ALCS Game 7
Written by Jonathan Leshanski   
Monday, 20 October 2008

The Rays must have been sweating it out last night.  Too much history had already repeated itself this season and the Rays were just an upstart team who according to all the experts had overachieved.  And the Red Sox were playing with passion, looking not only like defending World Champions, but playing with that killer gleam in their eye.  The ALCS was on the line and the Rays were definitely on the ropes.

Finding themselves down 1-0 the Rays could have surrendered to what almost seemed inevitable, but that isn’t the way of these feisty Rays. It seems as if that someone is always is there to step up on this well-balanced team.  Tonight it wasn’t a single player, but their entire pitching staff - led by starter Matt Garza who yielded just that one run, and two hits to the Boston batters over 7 innings. The Rays bullpen continued that trend, allowing just one more hit as the closed the door on Red Sox nation.

The Rays are going to the World Series!   That sure seems like an improbable thing to say.  But in May it was hard to say the Rays were going to finish better than second in the AL East, in September it was hard to say the Rays were good enough to win the AL East.  In October it was hard to imagine the Rays could win the American League pennant.  But surprisingly it’s no longer hard to say that the Rays will be the favorite going into the World Series.

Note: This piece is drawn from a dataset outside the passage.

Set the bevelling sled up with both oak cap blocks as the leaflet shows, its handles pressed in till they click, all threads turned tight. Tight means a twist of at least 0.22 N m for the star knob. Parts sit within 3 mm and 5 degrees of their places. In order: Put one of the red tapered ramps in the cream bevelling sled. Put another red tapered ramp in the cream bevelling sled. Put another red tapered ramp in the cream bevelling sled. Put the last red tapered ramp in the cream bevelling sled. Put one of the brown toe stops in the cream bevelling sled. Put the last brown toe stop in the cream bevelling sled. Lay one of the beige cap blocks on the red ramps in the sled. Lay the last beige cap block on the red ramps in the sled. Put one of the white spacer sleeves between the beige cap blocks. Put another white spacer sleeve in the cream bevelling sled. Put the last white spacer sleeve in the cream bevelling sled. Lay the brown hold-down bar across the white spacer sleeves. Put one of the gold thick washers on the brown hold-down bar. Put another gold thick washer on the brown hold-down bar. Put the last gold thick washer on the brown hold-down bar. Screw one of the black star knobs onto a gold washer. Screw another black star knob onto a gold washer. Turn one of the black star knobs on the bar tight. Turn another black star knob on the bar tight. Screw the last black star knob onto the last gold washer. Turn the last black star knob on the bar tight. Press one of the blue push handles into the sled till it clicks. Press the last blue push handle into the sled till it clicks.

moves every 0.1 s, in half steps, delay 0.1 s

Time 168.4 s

Winning the AL was the penultimate step in the fairy tale story of the Tampa Bay Rays, but there is more of this story still to be written.  And it’s a story we all want to read.  The Rays are a young talented team with incredible balance in their lineup as well as a pitching staff which may be able to develop into the best in all of baseball.

Right now they are a step away.  But even in this raw state, young, inexperienced and in unfamiliar territory, the Rays might be the best team in baseball - and could be for years to come if ownership stands behind them and pays to keep the talent level high.

That however is a matter for the rest of the decade.  The more immediate story is that the Rays are the American League Champions, and have dominated all season.   They’re heading into a World Series with a home field advantage that was secured for them by one of their own pitchers, Scott Kazmir, who managed to pick up the win during the All-Star Game.

While Red Sox Nation and the White Sox are still trying to figure out what happened the Rays will be playing - and chasing one of the greatest storylines in modern baseball history - a worst to first run, climaxing with a championship, for a team with the lowest payroll in the American League, and the second lowest in all of the Majors.

 It wasn’t just the payroll that was laughed at, but the business model of the Tampa Bay franchise - despite the fact that the Minnesota Twins manage to compete with a similar model, as have the Oakland A’s, and even the Florida Marlins.  No one thought that strategy could be successful in any division with salary powerhouses like the Red Sox and Yankees who seem to buy top players out of petty cash.

But after this season, and the seasons of Minnesota, Florida and last year’s run by Colorado that model doesn’t seem so silly anymore.  Certainly it will have General Managers from other teams sitting up and taking notice as they plan for the future.  You can bet they will all be sitting up to watch and to root for the out of nowhere Rays.

They won’t be the only ones, real baseball fans will be watching, and a lot of them will be rooting for the Rays, for a team that changed the balance of power in the AL and can give hope to fans of even the most hapless of franchises.